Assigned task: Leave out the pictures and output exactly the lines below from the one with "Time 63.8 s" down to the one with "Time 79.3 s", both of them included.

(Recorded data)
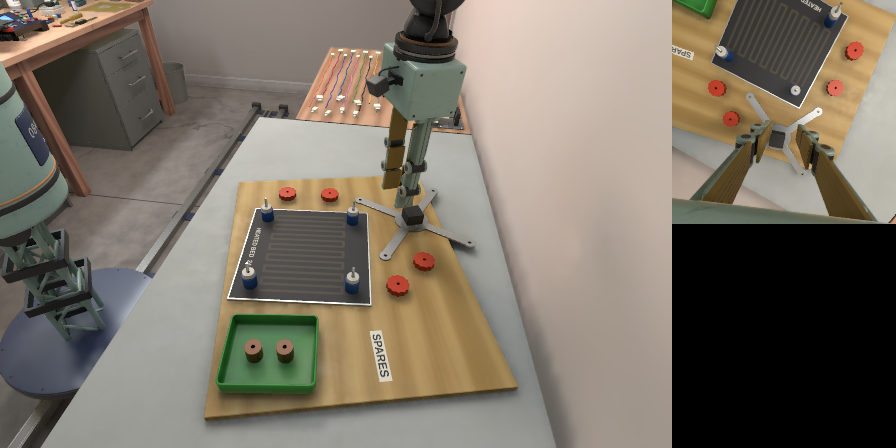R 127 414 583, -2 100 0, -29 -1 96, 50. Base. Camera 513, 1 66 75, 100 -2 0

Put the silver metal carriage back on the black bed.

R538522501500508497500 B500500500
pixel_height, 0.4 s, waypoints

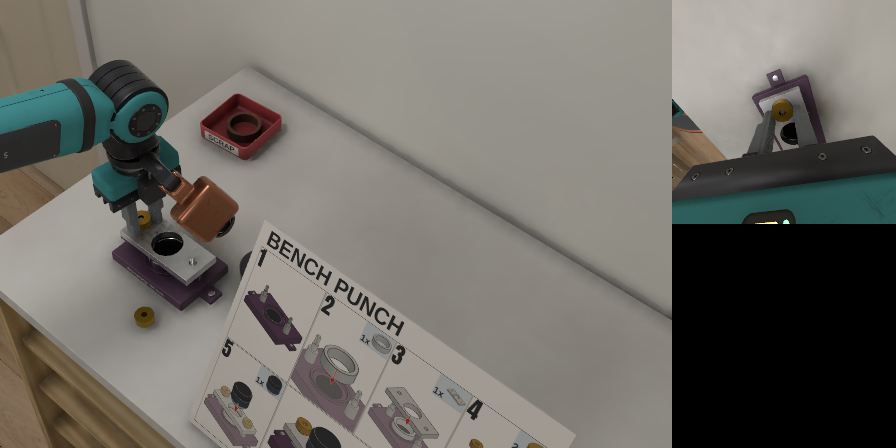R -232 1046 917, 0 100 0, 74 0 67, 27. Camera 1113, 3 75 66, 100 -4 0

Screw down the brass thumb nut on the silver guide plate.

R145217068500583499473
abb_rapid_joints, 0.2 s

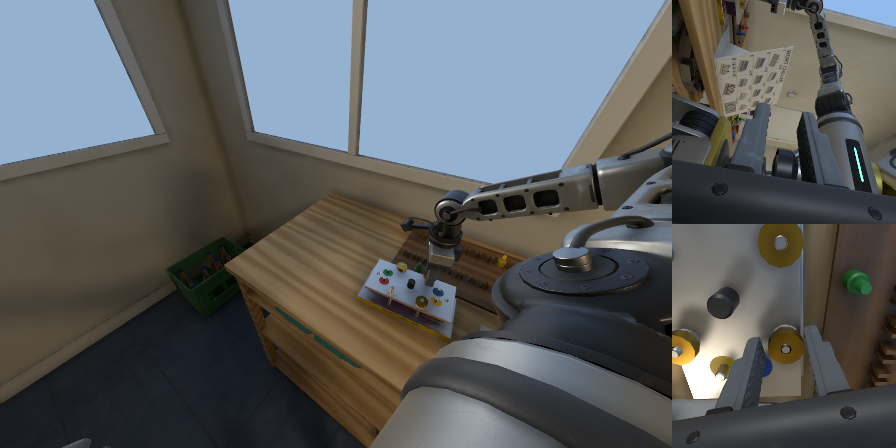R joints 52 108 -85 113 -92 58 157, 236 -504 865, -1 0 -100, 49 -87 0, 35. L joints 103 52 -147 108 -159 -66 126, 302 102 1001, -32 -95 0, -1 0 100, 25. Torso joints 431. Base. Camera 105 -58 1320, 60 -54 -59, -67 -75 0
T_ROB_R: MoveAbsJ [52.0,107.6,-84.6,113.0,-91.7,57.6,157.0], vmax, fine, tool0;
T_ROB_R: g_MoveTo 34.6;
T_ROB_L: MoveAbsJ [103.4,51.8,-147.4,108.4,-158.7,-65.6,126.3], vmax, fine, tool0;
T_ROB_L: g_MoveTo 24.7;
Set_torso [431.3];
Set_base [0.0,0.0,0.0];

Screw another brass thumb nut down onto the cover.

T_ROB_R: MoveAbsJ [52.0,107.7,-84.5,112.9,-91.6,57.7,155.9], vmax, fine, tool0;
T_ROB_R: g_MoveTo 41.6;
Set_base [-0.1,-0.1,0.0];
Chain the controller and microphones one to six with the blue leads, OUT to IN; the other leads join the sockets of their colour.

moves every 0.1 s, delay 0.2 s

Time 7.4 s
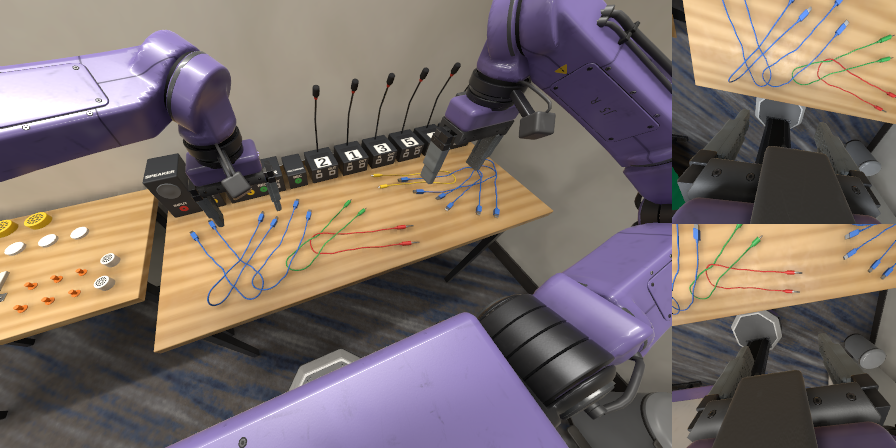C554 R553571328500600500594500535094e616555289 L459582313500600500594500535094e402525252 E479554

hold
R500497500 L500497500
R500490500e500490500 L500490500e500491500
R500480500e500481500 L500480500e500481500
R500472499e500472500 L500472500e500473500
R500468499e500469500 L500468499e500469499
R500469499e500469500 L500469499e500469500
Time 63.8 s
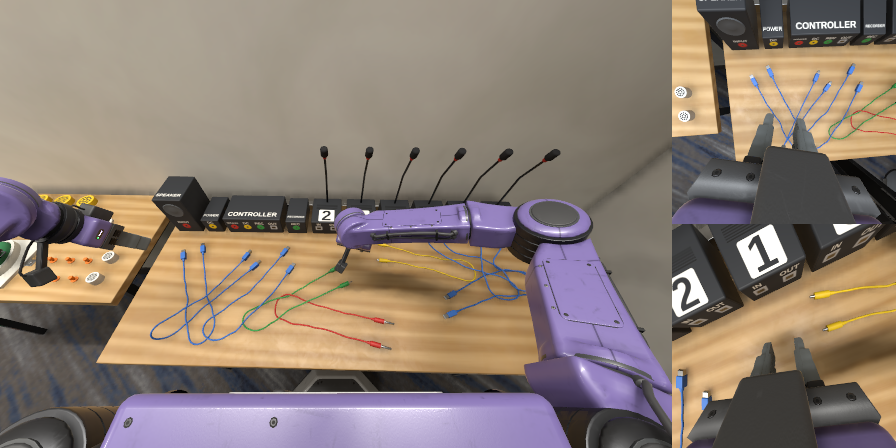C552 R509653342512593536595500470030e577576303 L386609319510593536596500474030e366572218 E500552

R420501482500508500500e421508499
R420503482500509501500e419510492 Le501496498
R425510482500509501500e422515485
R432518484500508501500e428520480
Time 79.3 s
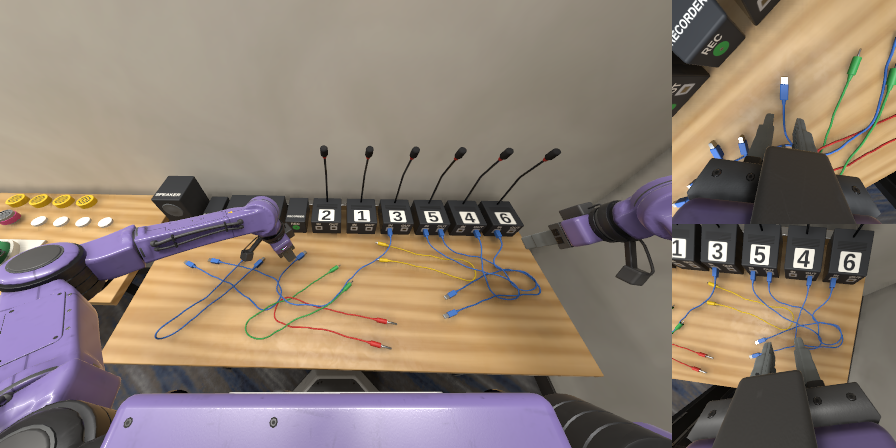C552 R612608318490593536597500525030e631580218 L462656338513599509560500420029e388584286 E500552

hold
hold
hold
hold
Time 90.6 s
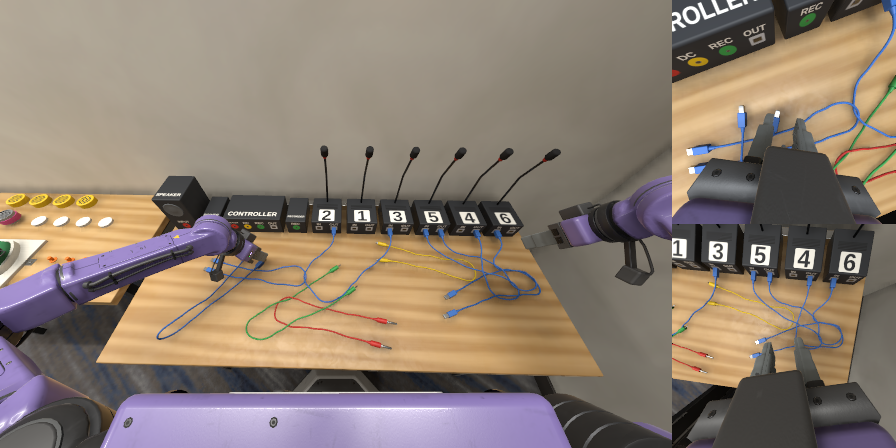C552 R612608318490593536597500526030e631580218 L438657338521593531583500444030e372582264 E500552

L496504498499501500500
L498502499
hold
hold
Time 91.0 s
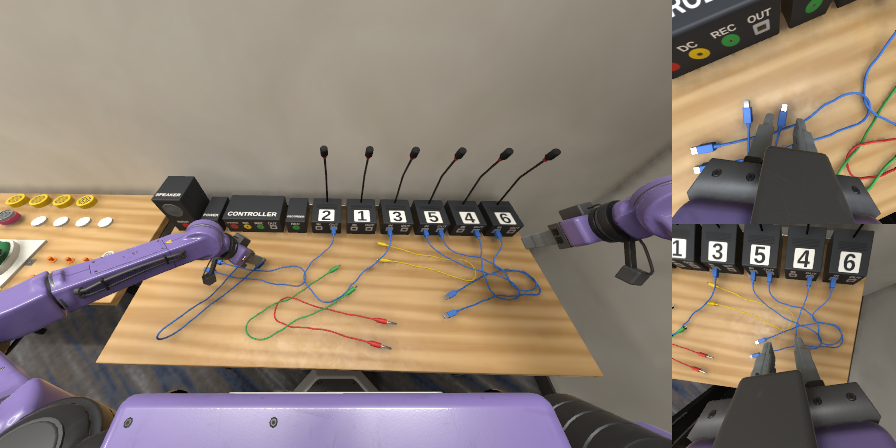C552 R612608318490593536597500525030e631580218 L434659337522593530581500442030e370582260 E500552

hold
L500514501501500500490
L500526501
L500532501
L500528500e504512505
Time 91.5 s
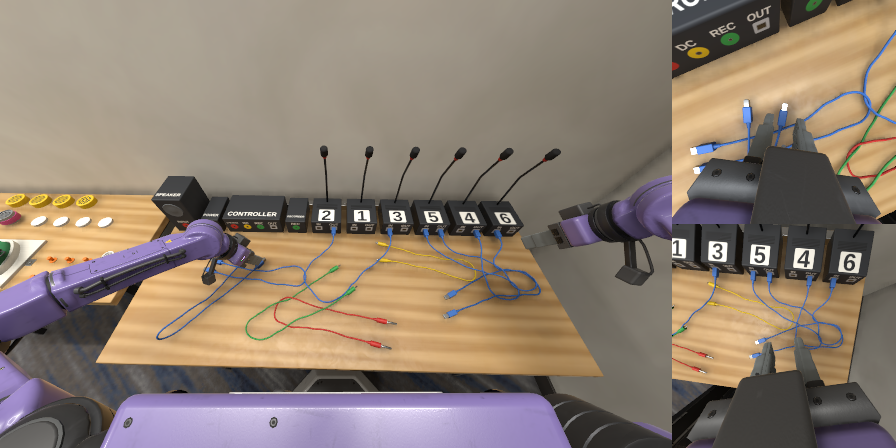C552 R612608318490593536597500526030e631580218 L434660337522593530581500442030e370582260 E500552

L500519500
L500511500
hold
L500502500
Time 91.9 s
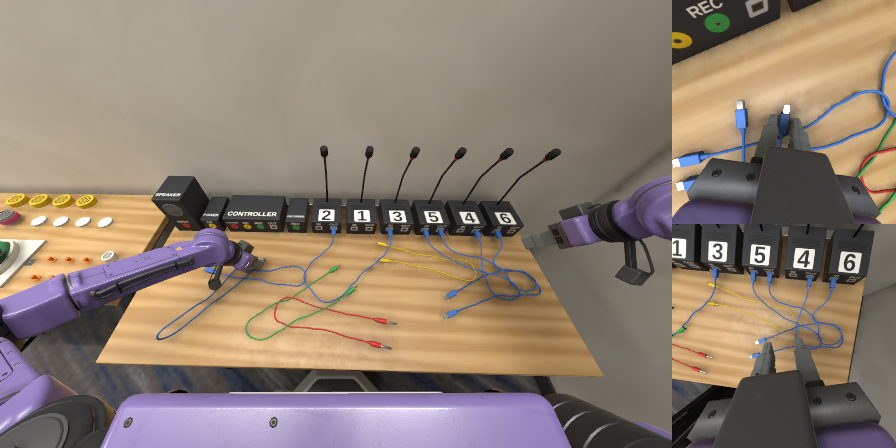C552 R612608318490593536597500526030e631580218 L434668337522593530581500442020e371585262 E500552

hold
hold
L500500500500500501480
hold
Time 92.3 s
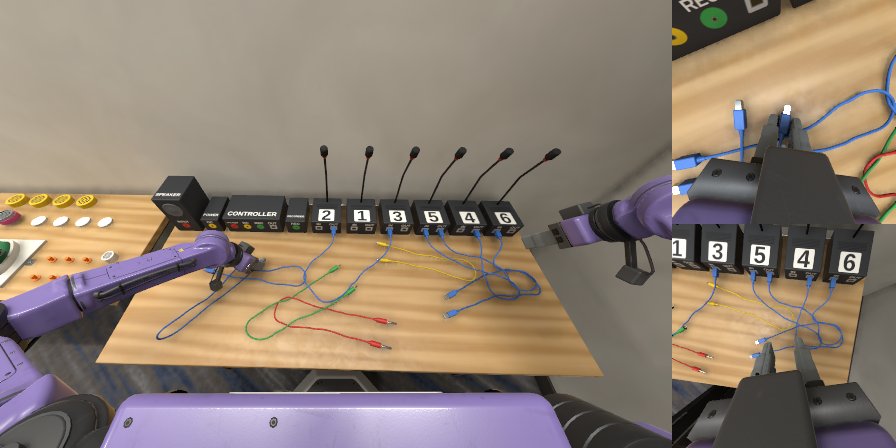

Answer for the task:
Time 63.8 s
C552 R509653342512593536595500470030e577576303 L386609319510593536596500474030e366572218 E500552

R420501482500508500500e421508499
R420503482500509501500e419510492 Le501496498
R425510482500509501500e422515485
R432518484500508501500e428520480
Time 79.3 s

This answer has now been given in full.